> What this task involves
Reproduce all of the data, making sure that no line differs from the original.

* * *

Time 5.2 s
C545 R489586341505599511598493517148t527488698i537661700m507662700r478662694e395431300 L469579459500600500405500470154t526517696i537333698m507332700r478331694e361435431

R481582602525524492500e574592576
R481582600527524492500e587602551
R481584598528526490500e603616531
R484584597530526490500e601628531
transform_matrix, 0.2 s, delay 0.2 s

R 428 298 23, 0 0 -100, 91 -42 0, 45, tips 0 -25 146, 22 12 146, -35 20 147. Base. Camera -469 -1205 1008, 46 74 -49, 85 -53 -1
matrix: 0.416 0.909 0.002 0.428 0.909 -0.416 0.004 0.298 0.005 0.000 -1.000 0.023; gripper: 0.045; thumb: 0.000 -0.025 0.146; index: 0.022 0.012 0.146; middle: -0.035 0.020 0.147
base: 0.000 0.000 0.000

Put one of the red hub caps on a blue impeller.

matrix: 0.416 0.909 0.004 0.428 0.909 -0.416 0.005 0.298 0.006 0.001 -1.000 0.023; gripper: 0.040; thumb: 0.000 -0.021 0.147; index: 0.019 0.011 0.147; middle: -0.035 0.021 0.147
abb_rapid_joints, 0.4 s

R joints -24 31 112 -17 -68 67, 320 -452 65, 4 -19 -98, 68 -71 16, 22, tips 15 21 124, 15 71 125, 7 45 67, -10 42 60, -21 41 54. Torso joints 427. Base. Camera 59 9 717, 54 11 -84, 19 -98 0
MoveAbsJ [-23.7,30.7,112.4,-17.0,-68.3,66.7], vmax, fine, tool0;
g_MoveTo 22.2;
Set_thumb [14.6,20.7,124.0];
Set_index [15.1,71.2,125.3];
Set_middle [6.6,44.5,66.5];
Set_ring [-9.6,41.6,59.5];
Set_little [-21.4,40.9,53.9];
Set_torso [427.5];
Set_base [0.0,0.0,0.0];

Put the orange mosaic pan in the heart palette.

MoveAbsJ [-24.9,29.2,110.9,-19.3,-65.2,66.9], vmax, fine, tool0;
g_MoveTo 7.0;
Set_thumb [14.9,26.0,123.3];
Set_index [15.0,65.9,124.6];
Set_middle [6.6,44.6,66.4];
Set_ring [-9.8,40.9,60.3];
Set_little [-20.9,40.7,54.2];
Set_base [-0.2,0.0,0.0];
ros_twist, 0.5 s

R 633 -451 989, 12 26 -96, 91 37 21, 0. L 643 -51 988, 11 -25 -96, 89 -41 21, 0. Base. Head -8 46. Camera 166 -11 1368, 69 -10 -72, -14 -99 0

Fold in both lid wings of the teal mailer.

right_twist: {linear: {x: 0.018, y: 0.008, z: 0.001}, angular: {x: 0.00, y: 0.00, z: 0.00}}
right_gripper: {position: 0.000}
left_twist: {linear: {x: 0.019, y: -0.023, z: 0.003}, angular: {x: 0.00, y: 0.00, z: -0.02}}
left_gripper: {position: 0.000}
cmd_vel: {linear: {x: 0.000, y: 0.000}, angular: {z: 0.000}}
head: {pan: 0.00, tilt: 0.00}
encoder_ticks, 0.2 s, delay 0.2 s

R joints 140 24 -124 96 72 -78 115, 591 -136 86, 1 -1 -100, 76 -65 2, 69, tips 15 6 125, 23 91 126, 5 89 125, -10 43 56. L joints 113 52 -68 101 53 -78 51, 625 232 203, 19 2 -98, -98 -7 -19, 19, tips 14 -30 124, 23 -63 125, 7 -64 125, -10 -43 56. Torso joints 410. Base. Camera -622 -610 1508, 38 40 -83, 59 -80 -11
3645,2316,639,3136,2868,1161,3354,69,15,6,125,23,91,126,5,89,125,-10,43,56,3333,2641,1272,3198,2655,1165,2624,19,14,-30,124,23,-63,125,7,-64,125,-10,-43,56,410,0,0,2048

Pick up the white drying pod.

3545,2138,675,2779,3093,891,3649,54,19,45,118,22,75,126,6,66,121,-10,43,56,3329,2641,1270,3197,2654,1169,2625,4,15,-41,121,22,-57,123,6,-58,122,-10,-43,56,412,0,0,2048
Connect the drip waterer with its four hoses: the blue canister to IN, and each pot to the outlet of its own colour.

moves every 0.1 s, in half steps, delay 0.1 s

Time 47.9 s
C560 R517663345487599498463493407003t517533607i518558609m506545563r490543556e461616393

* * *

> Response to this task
Time 5.2 s
C545 R489586341505599511598493517148t527488698i537661700m507662700r478662694e395431300 L469579459500600500405500470154t526517696i537333698m507332700r478331694e361435431

R481582602525524492500e574592576
R481582600527524492500e587602551
R481584598528526490500e603616531
R484584597530526490500e601628531
transform_matrix, 0.2 s, delay 0.2 s

R 428 298 23, 0 0 -100, 91 -42 0, 45, tips 0 -25 146, 22 12 146, -35 20 147. Base. Camera -469 -1205 1008, 46 74 -49, 85 -53 -1
matrix: 0.416 0.909 0.002 0.428 0.909 -0.416 0.004 0.298 0.005 0.000 -1.000 0.023; gripper: 0.045; thumb: 0.000 -0.025 0.146; index: 0.022 0.012 0.146; middle: -0.035 0.020 0.147
base: 0.000 0.000 0.000

Put one of the red hub caps on a blue impeller.

matrix: 0.416 0.909 0.004 0.428 0.909 -0.416 0.005 0.298 0.006 0.001 -1.000 0.023; gripper: 0.040; thumb: 0.000 -0.021 0.147; index: 0.019 0.011 0.147; middle: -0.035 0.021 0.147
abb_rapid_joints, 0.4 s

R joints -24 31 112 -17 -68 67, 320 -452 65, 4 -19 -98, 68 -71 16, 22, tips 15 21 124, 15 71 125, 7 45 67, -10 42 60, -21 41 54. Torso joints 427. Base. Camera 59 9 717, 54 11 -84, 19 -98 0
MoveAbsJ [-23.7,30.7,112.4,-17.0,-68.3,66.7], vmax, fine, tool0;
g_MoveTo 22.2;
Set_thumb [14.6,20.7,124.0];
Set_index [15.1,71.2,125.3];
Set_middle [6.6,44.5,66.5];
Set_ring [-9.6,41.6,59.5];
Set_little [-21.4,40.9,53.9];
Set_torso [427.5];
Set_base [0.0,0.0,0.0];

Put the orange mosaic pan in the heart palette.

MoveAbsJ [-24.9,29.2,110.9,-19.3,-65.2,66.9], vmax, fine, tool0;
g_MoveTo 7.0;
Set_thumb [14.9,26.0,123.3];
Set_index [15.0,65.9,124.6];
Set_middle [6.6,44.6,66.4];
Set_ring [-9.8,40.9,60.3];
Set_little [-20.9,40.7,54.2];
Set_base [-0.2,0.0,0.0];
ros_twist, 0.5 s

R 633 -451 989, 12 26 -96, 91 37 21, 0. L 643 -51 988, 11 -25 -96, 89 -41 21, 0. Base. Head -8 46. Camera 166 -11 1368, 69 -10 -72, -14 -99 0

Fold in both lid wings of the teal mailer.

right_twist: {linear: {x: 0.018, y: 0.008, z: 0.001}, angular: {x: 0.00, y: 0.00, z: 0.00}}
right_gripper: {position: 0.000}
left_twist: {linear: {x: 0.019, y: -0.023, z: 0.003}, angular: {x: 0.00, y: 0.00, z: -0.02}}
left_gripper: {position: 0.000}
cmd_vel: {linear: {x: 0.000, y: 0.000}, angular: {z: 0.000}}
head: {pan: 0.00, tilt: 0.00}
encoder_ticks, 0.2 s, delay 0.2 s

R joints 140 24 -124 96 72 -78 115, 591 -136 86, 1 -1 -100, 76 -65 2, 69, tips 15 6 125, 23 91 126, 5 89 125, -10 43 56. L joints 113 52 -68 101 53 -78 51, 625 232 203, 19 2 -98, -98 -7 -19, 19, tips 14 -30 124, 23 -63 125, 7 -64 125, -10 -43 56. Torso joints 410. Base. Camera -622 -610 1508, 38 40 -83, 59 -80 -11
3645,2316,639,3136,2868,1161,3354,69,15,6,125,23,91,126,5,89,125,-10,43,56,3333,2641,1272,3198,2655,1165,2624,19,14,-30,124,23,-63,125,7,-64,125,-10,-43,56,410,0,0,2048

Pick up the white drying pod.

3545,2138,675,2779,3093,891,3649,54,19,45,118,22,75,126,6,66,121,-10,43,56,3329,2641,1270,3197,2654,1169,2625,4,15,-41,121,22,-57,123,6,-58,122,-10,-43,56,412,0,0,2048
Connect the drip waterer with its four hoses: the blue canister to IN, and each pot to the outlet of its own colour.

moves every 0.1 s, in half steps, delay 0.1 s

Time 47.9 s
C560 R517663345487599498463493407003t517533607i518558609m506545563r490543556e461616393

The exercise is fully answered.